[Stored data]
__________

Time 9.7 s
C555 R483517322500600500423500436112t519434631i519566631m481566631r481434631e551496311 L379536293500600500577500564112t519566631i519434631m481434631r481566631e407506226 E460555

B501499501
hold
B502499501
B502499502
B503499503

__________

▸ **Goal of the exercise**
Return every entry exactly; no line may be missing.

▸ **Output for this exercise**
Time 9.7 s
C555 R483517322500600500423500436112t519434631i519566631m481566631r481434631e551496311 L379536293500600500577500564112t519566631i519434631m481434631r481566631e407506226 E460555

B501499501
hold
B502499501
B502499502
B503499503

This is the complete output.